Boris Cherny, the Anthropic engineer who leads Claude Code development, indicated on X that the company sees Channels as the hackable, developer-focused counterpart to Remote Control. Where Remote Control offers a polished mobile interface for continuing sessions from a phone, Channels exposes the protocol layer that developers can wire to whatever system they want.
And the MCP foundation keeps expanding underneath all of it. Anthropic handed MCP to the Linux Foundation's Agentic AI Foundation last December. The ecosystem crossed 10,000 published servers and keeps growing. Cursor IDE uses it in production. Because Channels is built on MCP, the community can build connectors for any platform with an API without waiting for Anthropic to ship them. The plugins for Telegram and Discord already sit on GitHub under Anthropic's official repositories, open for inspection and contribution.
Channels won't replace OpenClaw for users who want an unrestricted AI agent managing their entire digital life from a phone. But for developers who want to check on a build, kick off a test run, or ask their codebase a question from the grocery store, the terminal just stopped being the bottleneck. Anthropic's bet is that controlled access to a running session beats unconstrained access to everything. Whether the market agrees depends on how fast the plugin ecosystem grows, and how many developers decide that --dangerously-skip-permissions is a flag they're comfortable typing every morning.
Frequently Asked Questions
How does Claude Code Channels differ from OpenClaw?
Channels limits itself to two-way chat between a developer and their local Claude Code session. OpenClaw operates as a broader autonomous agent that books flights, controls smart homes, and manages social media. Channels enforces sender allowlists and requires explicit opt-in per session.

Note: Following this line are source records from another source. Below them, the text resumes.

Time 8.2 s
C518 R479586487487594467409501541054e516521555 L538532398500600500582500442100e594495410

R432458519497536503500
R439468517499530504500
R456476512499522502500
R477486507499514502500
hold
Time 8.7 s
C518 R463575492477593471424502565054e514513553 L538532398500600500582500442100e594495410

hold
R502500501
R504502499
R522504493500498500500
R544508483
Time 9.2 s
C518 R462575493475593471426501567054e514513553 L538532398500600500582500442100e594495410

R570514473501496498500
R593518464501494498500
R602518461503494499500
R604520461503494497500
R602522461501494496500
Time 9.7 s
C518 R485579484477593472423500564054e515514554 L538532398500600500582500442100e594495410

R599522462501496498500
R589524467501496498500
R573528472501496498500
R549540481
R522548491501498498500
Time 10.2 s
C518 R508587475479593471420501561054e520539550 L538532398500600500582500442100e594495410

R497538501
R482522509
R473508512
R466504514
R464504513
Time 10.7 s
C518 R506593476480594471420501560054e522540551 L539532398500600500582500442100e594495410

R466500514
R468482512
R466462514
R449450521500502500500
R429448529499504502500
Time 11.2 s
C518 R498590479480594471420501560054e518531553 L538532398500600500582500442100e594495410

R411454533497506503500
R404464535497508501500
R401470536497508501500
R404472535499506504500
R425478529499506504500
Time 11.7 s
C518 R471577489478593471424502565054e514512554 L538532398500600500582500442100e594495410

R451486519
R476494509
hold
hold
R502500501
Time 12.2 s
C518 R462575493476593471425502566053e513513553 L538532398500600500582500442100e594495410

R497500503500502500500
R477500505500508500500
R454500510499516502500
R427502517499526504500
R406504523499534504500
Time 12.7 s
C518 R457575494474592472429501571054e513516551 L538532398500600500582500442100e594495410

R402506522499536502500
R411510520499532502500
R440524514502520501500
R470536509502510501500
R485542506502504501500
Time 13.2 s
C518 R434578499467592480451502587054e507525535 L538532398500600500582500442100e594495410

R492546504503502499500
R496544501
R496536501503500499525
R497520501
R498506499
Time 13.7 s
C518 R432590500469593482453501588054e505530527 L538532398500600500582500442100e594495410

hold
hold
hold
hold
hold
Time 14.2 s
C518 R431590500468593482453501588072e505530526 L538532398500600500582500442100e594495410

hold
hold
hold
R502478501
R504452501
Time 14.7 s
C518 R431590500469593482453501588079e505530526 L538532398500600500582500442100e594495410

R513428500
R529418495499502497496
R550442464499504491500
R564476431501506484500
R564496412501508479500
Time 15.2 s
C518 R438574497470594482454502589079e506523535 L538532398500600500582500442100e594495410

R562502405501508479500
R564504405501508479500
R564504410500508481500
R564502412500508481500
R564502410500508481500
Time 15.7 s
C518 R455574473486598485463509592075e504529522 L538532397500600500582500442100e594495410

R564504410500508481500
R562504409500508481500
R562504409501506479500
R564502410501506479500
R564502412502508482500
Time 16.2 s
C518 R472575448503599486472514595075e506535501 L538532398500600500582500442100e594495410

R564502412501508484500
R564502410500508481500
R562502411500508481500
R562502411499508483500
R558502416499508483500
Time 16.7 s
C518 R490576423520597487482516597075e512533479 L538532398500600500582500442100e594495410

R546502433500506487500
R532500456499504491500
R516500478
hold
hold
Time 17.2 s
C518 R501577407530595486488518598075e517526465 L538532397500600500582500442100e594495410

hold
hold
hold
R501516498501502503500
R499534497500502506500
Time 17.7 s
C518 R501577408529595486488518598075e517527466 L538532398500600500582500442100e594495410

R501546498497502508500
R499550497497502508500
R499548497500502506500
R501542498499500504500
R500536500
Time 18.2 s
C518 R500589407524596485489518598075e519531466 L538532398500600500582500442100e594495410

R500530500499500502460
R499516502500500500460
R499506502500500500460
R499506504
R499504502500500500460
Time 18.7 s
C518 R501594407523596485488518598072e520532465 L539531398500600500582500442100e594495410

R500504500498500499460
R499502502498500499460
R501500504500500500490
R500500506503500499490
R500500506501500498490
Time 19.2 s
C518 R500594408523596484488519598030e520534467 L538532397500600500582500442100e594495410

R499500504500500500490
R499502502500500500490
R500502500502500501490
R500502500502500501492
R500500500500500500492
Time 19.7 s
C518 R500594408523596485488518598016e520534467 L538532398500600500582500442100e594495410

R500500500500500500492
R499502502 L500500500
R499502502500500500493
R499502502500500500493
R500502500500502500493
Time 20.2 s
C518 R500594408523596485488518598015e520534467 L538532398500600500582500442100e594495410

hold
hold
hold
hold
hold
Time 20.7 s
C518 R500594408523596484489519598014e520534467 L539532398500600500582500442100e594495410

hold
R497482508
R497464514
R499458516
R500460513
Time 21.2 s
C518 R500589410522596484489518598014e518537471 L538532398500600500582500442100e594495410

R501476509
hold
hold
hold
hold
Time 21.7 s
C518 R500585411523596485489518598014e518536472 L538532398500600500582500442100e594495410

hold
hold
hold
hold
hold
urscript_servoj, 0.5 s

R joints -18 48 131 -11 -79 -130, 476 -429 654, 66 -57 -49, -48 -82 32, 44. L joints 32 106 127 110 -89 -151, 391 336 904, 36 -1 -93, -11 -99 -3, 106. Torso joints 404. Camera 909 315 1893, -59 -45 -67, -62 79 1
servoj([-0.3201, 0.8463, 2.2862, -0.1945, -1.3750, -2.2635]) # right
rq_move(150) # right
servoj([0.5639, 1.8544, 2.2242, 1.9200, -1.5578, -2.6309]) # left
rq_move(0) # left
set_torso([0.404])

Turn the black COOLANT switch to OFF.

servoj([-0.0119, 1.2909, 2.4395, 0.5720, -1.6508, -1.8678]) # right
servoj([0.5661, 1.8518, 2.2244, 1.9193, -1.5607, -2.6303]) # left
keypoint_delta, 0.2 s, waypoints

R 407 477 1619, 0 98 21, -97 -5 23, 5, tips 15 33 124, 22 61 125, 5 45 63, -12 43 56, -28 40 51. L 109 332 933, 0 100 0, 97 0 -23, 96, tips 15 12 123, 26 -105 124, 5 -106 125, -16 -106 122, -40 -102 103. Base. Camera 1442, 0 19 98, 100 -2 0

Does Channels work with Slack or Microsoft Teams?
Not yet. The research preview restricts plugins to Telegram, Discord, and a localhost demo called Fakechat. Custom channel development requires a flag prefixed with "dangerously," and third-party plugins need Anthropic review before public listing.
What happens when Claude Code needs permission approval during a remote session?
The session pauses until someone physically taps "allow" in Terminal on the host machine. The only workaround is launching with --dangerously-skip-permissions, which removes all permission checks for that session.
Can enterprise teams use Channels?
Team and Enterprise organizations have Channels disabled by default. An admin must enable channelsEnabled in managed settings first. Individual Pro and Max subscribers can access it immediately but still must opt in per session with the --channels flag.
Does Channels require a subscription or can API key users access it?
Channels requires a claude.ai login. Developers who authenticate through API keys or the Anthropic Console are locked out entirely, which blocks teams that run Claude Code through organizational API access.